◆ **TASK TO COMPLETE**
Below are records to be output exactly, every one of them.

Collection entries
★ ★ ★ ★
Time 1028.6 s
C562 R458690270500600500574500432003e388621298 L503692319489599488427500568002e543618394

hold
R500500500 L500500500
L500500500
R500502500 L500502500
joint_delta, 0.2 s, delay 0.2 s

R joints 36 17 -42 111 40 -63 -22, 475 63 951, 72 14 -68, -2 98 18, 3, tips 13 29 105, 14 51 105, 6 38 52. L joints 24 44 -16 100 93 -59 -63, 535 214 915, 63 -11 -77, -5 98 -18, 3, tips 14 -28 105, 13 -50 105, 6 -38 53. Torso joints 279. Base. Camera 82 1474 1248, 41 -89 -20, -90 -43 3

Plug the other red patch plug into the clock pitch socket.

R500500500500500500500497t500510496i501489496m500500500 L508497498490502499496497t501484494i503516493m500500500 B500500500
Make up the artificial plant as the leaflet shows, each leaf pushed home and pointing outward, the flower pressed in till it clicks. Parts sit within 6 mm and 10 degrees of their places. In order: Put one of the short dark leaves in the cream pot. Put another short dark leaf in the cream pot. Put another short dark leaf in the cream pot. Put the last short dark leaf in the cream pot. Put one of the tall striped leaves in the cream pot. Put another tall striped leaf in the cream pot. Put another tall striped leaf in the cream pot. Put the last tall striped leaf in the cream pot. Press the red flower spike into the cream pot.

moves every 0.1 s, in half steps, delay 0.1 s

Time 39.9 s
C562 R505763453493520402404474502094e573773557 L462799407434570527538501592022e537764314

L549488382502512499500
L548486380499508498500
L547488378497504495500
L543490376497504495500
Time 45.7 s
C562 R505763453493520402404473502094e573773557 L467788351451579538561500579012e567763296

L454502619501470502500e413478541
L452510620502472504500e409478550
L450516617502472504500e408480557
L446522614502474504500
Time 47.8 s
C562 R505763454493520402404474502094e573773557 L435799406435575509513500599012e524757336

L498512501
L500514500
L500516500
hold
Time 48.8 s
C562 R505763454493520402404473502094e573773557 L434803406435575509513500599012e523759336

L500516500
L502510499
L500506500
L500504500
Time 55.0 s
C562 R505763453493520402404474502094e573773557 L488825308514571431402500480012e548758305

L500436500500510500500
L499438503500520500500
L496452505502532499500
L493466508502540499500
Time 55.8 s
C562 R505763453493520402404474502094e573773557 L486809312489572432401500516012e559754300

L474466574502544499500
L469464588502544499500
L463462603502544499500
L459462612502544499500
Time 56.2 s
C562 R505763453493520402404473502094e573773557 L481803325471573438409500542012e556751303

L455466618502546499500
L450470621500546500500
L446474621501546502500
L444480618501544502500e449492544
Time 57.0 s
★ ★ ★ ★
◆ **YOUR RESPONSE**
Time 1028.6 s
C562 R458690270500600500574500432003e388621298 L503692319489599488427500568002e543618394

hold
R500500500 L500500500
L500500500
R500502500 L500502500
joint_delta, 0.2 s, delay 0.2 s

R joints 36 17 -42 111 40 -63 -22, 475 63 951, 72 14 -68, -2 98 18, 3, tips 13 29 105, 14 51 105, 6 38 52. L joints 24 44 -16 100 93 -59 -63, 535 214 915, 63 -11 -77, -5 98 -18, 3, tips 14 -28 105, 13 -50 105, 6 -38 53. Torso joints 279. Base. Camera 82 1474 1248, 41 -89 -20, -90 -43 3

Plug the other red patch plug into the clock pitch socket.

R500500500500500500500497t500510496i501489496m500500500 L508497498490502499496497t501484494i503516493m500500500 B500500500
Make up the artificial plant as the leaflet shows, each leaf pushed home and pointing outward, the flower pressed in till it clicks. Parts sit within 6 mm and 10 degrees of their places. In order: Put one of the short dark leaves in the cream pot. Put another short dark leaf in the cream pot. Put another short dark leaf in the cream pot. Put the last short dark leaf in the cream pot. Put one of the tall striped leaves in the cream pot. Put another tall striped leaf in the cream pot. Put another tall striped leaf in the cream pot. Put the last tall striped leaf in the cream pot. Press the red flower spike into the cream pot.

moves every 0.1 s, in half steps, delay 0.1 s

Time 39.9 s
C562 R505763453493520402404474502094e573773557 L462799407434570527538501592022e537764314

L549488382502512499500
L548486380499508498500
L547488378497504495500
L543490376497504495500
Time 45.7 s
C562 R505763453493520402404473502094e573773557 L467788351451579538561500579012e567763296

L454502619501470502500e413478541
L452510620502472504500e409478550
L450516617502472504500e408480557
L446522614502474504500
Time 47.8 s
C562 R505763454493520402404474502094e573773557 L435799406435575509513500599012e524757336

L498512501
L500514500
L500516500
hold
Time 48.8 s
C562 R505763454493520402404473502094e573773557 L434803406435575509513500599012e523759336

L500516500
L502510499
L500506500
L500504500
Time 55.0 s
C562 R505763453493520402404474502094e573773557 L488825308514571431402500480012e548758305

L500436500500510500500
L499438503500520500500
L496452505502532499500
L493466508502540499500
Time 55.8 s
C562 R505763453493520402404474502094e573773557 L486809312489572432401500516012e559754300

L474466574502544499500
L469464588502544499500
L463462603502544499500
L459462612502544499500
Time 56.2 s
C562 R505763453493520402404473502094e573773557 L481803325471573438409500542012e556751303

L455466618502546499500
L450470621500546500500
L446474621501546502500
L444480618501544502500e449492544
Time 57.0 s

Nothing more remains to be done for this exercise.